I stumbled like a child to a bedroom he had prepared for me. For a week, I lay on a mattress filled with straw, half awake, half in fevered dreams. Then one day I opened my eyes and the sunlight was golden, the sea co
ntinually crashing against the rocks below. I could hear birds and insects. The fever was gone. I was alive.
“I was so worried,” he said to me later. “I thought I would lose you again.” So you see, he cared for me. He loved me . . .
I thought of him as my father because I remembered no other before him. Justine Moritz’s father had died when she was a child. It was Frankenstein who gave me life again—the life I have now. I had to learn how to walk, how to eat with a fork and spoon, how to read first words and then sentences. All these he taught me, carefully, patiently. He had brought a woman’s dress for me, but it did not fit. In creating me, he had necessarily made me larger, elongated the joints. He was not a trained surgeon, just a university student. He did not have Moreau’s skill.

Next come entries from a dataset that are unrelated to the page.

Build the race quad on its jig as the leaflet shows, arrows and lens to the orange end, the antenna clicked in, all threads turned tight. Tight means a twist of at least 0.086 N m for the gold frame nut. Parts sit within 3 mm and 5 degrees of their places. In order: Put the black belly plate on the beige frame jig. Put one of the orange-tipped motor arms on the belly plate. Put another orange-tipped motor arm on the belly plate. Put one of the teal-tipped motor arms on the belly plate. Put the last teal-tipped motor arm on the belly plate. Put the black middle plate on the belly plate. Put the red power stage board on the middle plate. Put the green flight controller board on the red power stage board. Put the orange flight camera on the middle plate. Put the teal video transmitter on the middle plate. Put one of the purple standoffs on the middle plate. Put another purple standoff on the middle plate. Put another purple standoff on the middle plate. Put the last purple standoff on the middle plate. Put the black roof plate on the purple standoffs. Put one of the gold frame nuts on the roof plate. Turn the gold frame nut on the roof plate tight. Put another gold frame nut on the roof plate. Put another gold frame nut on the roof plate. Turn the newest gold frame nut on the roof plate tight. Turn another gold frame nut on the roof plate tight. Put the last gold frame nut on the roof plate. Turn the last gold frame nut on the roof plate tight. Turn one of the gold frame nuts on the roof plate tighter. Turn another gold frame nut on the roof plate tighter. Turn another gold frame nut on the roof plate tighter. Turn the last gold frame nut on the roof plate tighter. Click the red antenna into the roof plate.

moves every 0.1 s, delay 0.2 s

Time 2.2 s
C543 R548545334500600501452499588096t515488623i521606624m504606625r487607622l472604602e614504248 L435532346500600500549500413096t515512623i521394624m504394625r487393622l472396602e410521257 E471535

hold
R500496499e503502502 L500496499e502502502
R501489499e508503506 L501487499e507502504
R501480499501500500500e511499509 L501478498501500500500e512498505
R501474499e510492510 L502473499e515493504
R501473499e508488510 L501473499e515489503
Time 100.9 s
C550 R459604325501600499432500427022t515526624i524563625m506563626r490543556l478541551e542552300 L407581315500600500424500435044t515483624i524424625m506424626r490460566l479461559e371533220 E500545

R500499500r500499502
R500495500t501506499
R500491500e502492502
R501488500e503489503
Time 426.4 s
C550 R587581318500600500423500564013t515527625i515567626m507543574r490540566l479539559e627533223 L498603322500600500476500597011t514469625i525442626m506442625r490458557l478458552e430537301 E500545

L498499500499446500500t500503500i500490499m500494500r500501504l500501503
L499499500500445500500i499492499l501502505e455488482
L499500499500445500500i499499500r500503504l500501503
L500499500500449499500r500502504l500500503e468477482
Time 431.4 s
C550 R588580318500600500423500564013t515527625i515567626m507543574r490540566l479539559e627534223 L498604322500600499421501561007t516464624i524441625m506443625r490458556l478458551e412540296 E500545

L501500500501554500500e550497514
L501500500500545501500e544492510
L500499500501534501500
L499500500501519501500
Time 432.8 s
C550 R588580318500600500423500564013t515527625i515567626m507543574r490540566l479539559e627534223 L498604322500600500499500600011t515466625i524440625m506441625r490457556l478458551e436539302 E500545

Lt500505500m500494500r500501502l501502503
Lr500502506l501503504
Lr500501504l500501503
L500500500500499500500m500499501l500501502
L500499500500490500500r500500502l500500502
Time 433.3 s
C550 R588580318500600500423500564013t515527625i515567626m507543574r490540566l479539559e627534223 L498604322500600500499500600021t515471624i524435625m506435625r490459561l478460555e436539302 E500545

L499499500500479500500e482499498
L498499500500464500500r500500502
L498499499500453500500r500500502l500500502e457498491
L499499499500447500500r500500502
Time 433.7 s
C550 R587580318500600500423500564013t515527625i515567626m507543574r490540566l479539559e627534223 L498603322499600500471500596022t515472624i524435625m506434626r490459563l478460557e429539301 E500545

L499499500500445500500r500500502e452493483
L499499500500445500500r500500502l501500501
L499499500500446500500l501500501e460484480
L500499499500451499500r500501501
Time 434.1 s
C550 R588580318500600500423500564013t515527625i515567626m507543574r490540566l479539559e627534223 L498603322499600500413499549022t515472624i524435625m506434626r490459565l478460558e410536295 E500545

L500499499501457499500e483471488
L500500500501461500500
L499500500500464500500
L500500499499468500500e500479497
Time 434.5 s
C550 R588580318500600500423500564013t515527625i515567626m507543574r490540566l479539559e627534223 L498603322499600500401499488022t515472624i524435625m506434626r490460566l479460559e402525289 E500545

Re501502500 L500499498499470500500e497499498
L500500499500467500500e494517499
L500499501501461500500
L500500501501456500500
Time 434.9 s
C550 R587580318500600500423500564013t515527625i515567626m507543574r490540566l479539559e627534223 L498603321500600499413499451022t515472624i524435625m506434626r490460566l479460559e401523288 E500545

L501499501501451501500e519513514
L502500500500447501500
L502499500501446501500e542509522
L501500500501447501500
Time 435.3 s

At first, I had to wear his clothes, although the trousers were too short for me. But I found that if I cut the bodice off the dress and sewed a new waistband, I could make a serviceable skirt. I used the same needle and thread he had used to stitch me together. . . . Over it, I wore a shirt of my father’s. When it was tied with a sash, I looked respectable enough.
Slowly, slowly, I learned. For months, we lived peacefully in that lonely cottage, with its stone walls and low thatched roof. Once a week, he would take a boat to what he called Mainland, for we were on an island—one of the Orkneys, I found out later. Despite its name, Mainland was one of the other islands, the largest of them. We were on one of the smaller islands. Once a week, he would come back with food—flour, sugar, whatever we could not grow in our stone-walled garden or procure from the few poor cottagers who lived on that island with us. No one bothered us, and I was not seen except by sheep, and once a shepherd boy from a distance.
Our days were simple: a breakfast of porridge, then a walk across the hills or down to the rocky beach, and perhaps a game of ball to increase my coordination. Then study. He taught me so much! I suppose out of sheer boredom as much as a desire to educate me. As Justine Moritz, I had been merely a servant, who could read fairy tales and add numbers as long as she was using the fingers of both hands. As Justine Frankenstein, I read Aristotle and discussed the sorrows of young Werther. My father had brought two trunks, one filled with me, the other filled with books. I soon exhausted them and started reading my favorites a second time.